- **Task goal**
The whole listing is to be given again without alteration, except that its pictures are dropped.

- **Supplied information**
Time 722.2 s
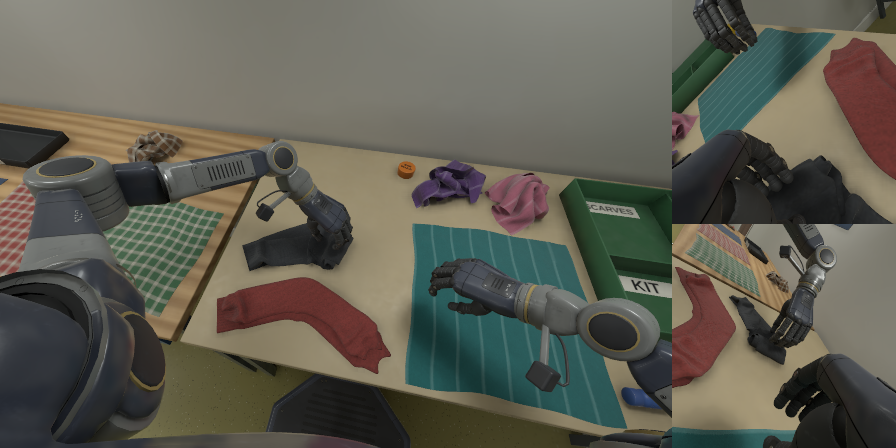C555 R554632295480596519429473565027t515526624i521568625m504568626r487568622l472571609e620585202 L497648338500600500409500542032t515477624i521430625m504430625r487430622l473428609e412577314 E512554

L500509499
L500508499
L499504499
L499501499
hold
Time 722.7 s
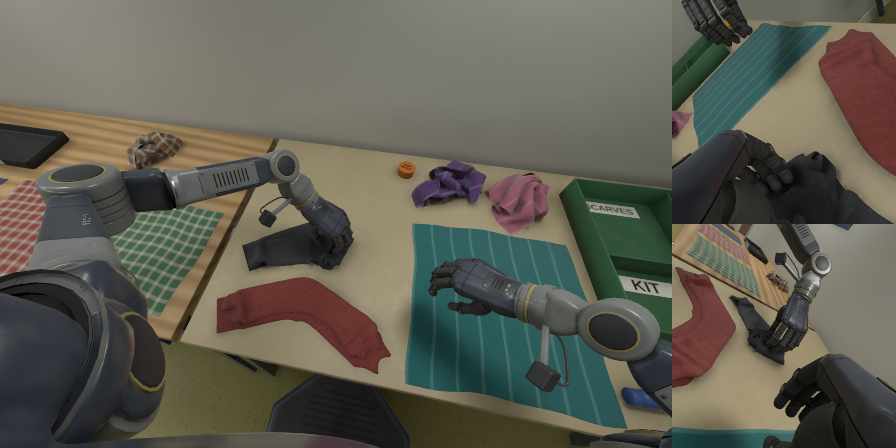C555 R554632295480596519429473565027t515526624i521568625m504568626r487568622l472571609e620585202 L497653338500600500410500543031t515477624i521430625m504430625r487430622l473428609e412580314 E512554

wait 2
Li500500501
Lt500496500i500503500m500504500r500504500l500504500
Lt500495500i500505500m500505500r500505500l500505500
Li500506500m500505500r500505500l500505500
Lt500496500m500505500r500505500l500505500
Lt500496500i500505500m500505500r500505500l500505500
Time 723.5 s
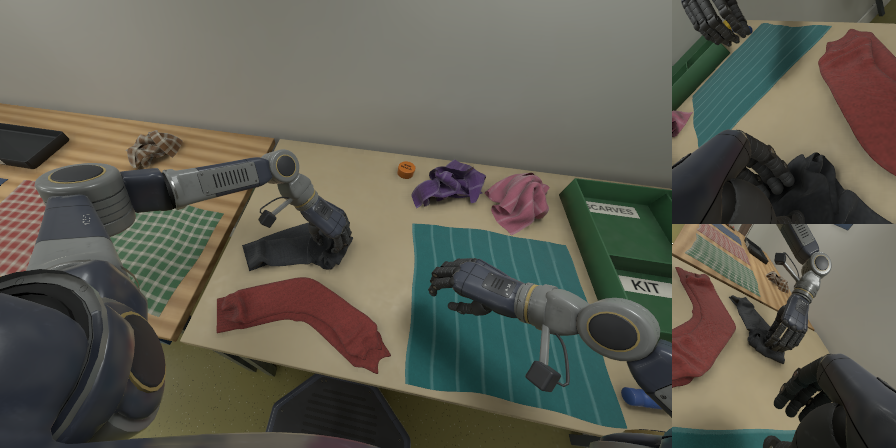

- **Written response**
Time 722.2 s
C555 R554632295480596519429473565027t515526624i521568625m504568626r487568622l472571609e620585202 L497648338500600500409500542032t515477624i521430625m504430625r487430622l473428609e412577314 E512554

L500509499
L500508499
L499504499
L499501499
hold
Time 722.7 s
C555 R554632295480596519429473565027t515526624i521568625m504568626r487568622l472571609e620585202 L497653338500600500410500543031t515477624i521430625m504430625r487430622l473428609e412580314 E512554

wait 2
Li500500501
Lt500496500i500503500m500504500r500504500l500504500
Lt500495500i500505500m500505500r500505500l500505500
Li500506500m500505500r500505500l500505500
Lt500496500m500505500r500505500l500505500
Lt500496500i500505500m500505500r500505500l500505500
Time 723.5 s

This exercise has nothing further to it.